Glossary Of Common Desktop Computer Terms

You may be interested in purchasing a new desktop computer, but may not be familiar with common computer terminology. This glossary has been designed to help.

Application: Refers to computer software that performs a task or set of tasks, ie word processing or drawing.

Bandwidth: Refers to the capacity of a networked connection and determines how much data can be sent along networked wires. This measurement is important for Internet connections, since the greater the bandwidth, the faster the Internet download.

Byte: Typically, computers use combinations of eight bits, or bytes to represent an individual character of data or instructions.

Cache: A small data memory storage area that a computer uses to re access data rather than re reading data from an original source.

CDROM: Stands for Compact Disc Read-Only Memory Aided Manufacturing. This refers to a disc that has been optically designed to hold music, reference materials, or computer software. Most software programs are now delivered on this platform.

Database: A collection of similar information stored within one file, sometimes created and stored within a database management system.

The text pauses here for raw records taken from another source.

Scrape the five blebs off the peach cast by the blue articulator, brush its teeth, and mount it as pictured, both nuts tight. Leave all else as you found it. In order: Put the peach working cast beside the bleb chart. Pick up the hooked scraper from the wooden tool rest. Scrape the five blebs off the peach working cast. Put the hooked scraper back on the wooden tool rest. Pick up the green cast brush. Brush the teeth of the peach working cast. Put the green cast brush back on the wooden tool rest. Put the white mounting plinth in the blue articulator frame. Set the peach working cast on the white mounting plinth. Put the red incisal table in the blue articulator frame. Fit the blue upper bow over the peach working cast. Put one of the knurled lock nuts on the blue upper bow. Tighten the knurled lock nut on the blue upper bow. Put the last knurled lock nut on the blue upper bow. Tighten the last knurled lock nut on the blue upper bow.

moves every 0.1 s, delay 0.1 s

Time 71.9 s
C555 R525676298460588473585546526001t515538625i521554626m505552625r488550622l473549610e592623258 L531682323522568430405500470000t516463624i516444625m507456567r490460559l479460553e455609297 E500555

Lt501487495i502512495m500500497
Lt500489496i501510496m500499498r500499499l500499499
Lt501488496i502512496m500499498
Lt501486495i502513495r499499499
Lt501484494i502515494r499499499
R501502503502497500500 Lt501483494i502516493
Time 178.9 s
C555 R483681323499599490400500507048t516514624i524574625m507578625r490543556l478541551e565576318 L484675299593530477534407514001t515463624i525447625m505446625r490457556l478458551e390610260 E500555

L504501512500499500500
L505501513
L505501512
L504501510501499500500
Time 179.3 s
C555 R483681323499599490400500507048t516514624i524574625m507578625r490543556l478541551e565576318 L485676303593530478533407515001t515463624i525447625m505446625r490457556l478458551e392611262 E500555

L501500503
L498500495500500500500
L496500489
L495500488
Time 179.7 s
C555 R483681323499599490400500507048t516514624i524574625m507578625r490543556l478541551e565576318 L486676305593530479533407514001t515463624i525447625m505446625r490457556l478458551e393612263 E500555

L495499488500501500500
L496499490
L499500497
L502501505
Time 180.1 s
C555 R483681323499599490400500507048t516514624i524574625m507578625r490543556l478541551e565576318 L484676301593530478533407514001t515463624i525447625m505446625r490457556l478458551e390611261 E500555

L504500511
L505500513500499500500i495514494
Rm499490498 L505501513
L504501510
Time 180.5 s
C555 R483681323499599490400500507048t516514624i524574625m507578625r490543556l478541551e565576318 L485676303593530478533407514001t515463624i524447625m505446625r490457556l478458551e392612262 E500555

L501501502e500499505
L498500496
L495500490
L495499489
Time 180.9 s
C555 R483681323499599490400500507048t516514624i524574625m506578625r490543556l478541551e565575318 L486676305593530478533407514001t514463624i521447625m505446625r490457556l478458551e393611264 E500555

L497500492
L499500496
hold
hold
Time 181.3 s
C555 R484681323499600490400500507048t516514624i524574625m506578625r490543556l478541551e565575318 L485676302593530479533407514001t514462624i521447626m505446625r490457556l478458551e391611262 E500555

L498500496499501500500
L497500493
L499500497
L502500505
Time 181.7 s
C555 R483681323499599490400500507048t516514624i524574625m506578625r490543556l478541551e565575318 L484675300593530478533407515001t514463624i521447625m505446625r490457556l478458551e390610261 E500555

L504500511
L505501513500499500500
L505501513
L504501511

Domain: This term represents an IP or Internet Protocol address, or set of addresses comprising a domain. The domain name appears within URLs and helps to identify web pages or email addresses.

DSL: Stands for digital subscriber line, a method of connecting to the Internet via a phone line. Most DSL connections use a copper telephone line to relay data at much higher speeds than modems can and does not interfere with the use of telephones.

Ethernet card: A board located inside a computer to which a network cable can be attached.

Firewall: A set of computer security protocol programs designed to protect a computer from outside interference or Internet access.

FTP: Stands for File Transfer Protocol, a format and set of rules concerning the transfer of files from a host to a remote computer.

Gigabyte (GB) Unit of measurement consisting of 1024 megabytes. Also known as a gig.

GUI: Stands for Graphical User Interface, a system that simplifies the process of computer command selection by enabling the user to point to symbols or illustrations, or icons by use of the mouse.

Hard drive: Also known as a hard disc. Stores information within a computer.

Hardware: This refers to both the physical and mechanical components of a computer system, including the electronic circuitry, monitor, disks, disk drives, modem, keyboard, and printer.

HTML: Stands for Hypertext Markup Language, referring to a standard text of markup conventions.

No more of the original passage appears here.